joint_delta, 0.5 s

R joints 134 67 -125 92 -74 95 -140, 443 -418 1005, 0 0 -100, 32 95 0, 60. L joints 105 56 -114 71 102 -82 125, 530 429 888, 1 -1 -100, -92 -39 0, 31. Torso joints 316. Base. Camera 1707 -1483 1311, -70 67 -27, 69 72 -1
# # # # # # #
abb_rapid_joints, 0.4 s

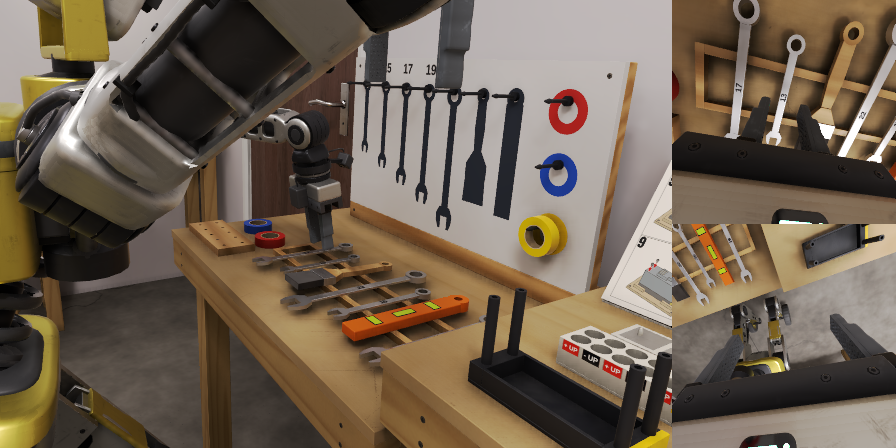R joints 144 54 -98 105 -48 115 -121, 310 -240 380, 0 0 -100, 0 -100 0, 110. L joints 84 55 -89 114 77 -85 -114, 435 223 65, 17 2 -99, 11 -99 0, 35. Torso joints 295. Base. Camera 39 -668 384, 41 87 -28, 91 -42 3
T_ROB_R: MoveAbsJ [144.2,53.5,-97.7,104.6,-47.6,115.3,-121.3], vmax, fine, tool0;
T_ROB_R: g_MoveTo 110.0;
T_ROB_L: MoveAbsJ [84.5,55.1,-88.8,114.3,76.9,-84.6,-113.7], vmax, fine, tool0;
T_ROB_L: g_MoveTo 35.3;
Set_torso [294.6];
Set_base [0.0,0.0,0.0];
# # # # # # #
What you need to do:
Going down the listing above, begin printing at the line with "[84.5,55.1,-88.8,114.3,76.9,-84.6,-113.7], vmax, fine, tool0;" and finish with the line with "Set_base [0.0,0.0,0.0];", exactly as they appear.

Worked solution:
T_ROB_L: MoveAbsJ [84.5,55.1,-88.8,114.3,76.9,-84.6,-113.7], vmax, fine, tool0;
T_ROB_L: g_MoveTo 35.3;
Set_torso [294.6];
Set_base [0.0,0.0,0.0];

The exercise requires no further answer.